Tuesday, August 31, 2010
Of housing peaks and troughs
Posted by David Smith at 10:30 AM
Category: Thoughts and responses

The National Housing Federation has generated headlines with its prediction that home-buyers who bought at the peak in 2007 will have to wait until 2014 before prices exceed those peak levels and, as they put it, they will have escaped negative equity. The forecast, based on research from Oxford Economics, is summarised here and is actually quite optimistic.

Remember that in the 1990s it took nine years for prices to regain their boom peak; longer in some regions. The NHF forecast is for a modest dip of 3% in 2011, followed by a gradual strenghening. Prices in 2015 will be 22% higher than 2009, it says.

The market has been different this time, partly because of the speed and aggression of the monetary policy response. It took much longer for prices to rise in the 1990s. Even if they slip now, it is from a higher base.

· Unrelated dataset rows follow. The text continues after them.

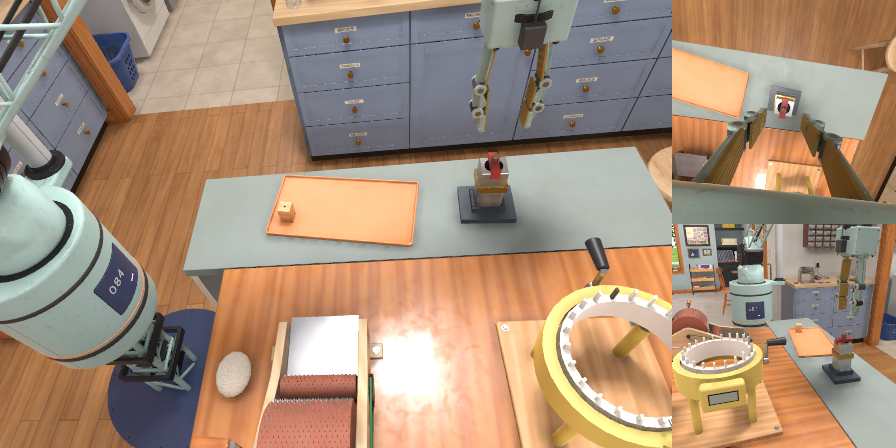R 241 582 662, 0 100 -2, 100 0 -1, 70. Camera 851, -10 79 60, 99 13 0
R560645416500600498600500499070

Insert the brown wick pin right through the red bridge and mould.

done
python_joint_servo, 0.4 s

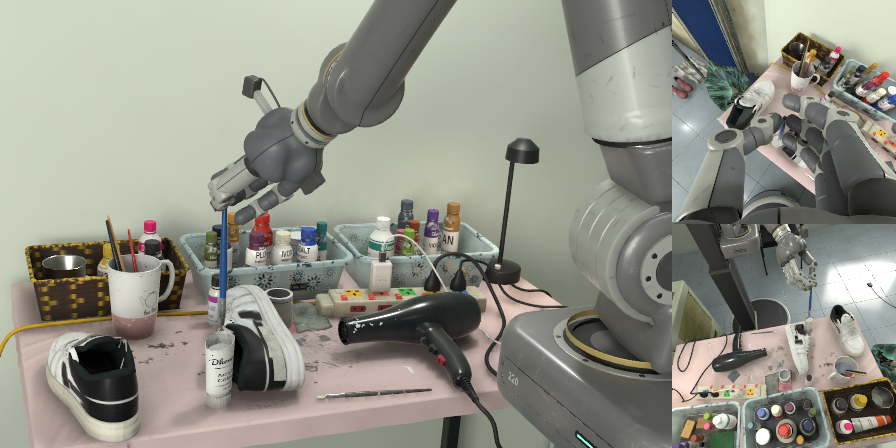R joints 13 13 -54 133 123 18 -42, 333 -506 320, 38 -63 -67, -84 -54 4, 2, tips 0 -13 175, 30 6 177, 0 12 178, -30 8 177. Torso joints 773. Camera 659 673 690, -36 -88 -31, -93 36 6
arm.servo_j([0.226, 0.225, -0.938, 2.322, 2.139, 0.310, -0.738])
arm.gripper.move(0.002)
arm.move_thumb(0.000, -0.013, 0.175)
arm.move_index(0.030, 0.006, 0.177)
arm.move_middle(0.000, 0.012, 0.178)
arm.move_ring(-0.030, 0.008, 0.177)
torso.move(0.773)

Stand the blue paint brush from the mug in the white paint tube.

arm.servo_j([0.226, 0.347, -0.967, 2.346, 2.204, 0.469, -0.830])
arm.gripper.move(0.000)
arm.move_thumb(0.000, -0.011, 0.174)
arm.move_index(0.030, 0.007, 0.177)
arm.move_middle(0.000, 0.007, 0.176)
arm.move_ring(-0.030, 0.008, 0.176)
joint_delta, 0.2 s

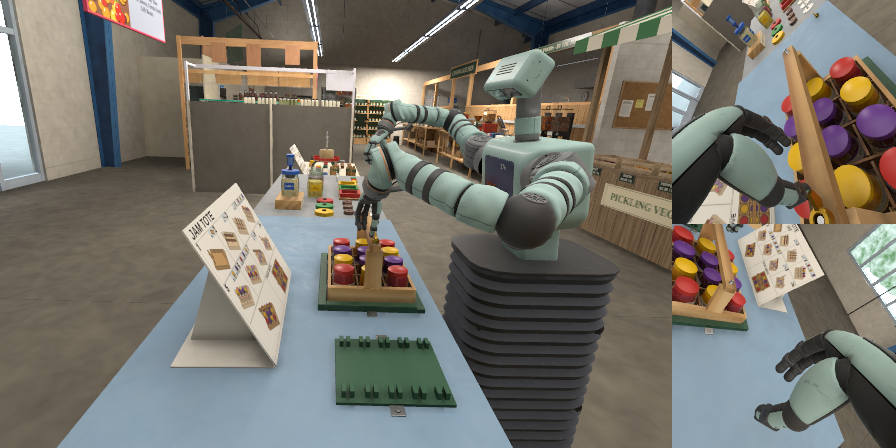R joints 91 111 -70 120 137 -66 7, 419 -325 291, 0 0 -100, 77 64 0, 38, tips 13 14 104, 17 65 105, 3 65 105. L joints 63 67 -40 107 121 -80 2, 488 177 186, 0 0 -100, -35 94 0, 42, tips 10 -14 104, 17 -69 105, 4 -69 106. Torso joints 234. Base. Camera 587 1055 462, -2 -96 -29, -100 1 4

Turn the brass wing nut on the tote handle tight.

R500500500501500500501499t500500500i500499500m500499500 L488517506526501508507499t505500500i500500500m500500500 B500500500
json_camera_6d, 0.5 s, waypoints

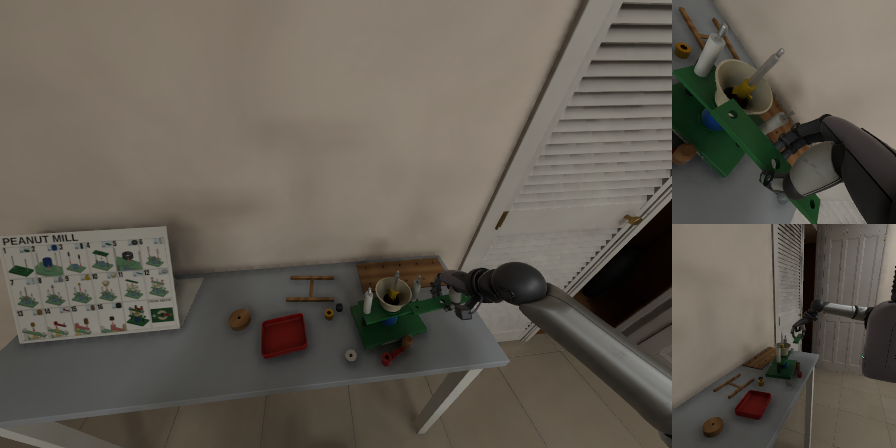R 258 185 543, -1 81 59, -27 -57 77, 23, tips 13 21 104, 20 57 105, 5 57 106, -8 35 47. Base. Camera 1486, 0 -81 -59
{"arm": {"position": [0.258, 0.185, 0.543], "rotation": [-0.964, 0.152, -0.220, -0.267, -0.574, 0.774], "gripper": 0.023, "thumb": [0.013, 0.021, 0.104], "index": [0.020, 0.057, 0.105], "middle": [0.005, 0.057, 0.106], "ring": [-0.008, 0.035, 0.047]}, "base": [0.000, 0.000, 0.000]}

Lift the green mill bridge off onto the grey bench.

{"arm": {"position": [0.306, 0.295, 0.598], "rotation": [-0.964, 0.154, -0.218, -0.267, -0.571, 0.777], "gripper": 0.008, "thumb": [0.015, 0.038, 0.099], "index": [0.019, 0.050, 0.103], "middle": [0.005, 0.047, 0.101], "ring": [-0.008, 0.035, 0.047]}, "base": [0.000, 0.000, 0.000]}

What's the data telling us now? As always the reporting of small prices rises (boom) and small falls (bust) is pretty useless. Bank of England figures for mortgage approvals in July showed a fractional rise to 48,722, from 48,562, against expectations of a small fall. Prices started to rise in the early months of 2009 with mortgage approvals of 40,000 a month, against 120,000 at the early 2007 peak. What level of approvals is consistent with stable prices? Not the 70,000-80,000 that used to be believed, but probably a bit higher than just under 50,000 with increased supply coming through.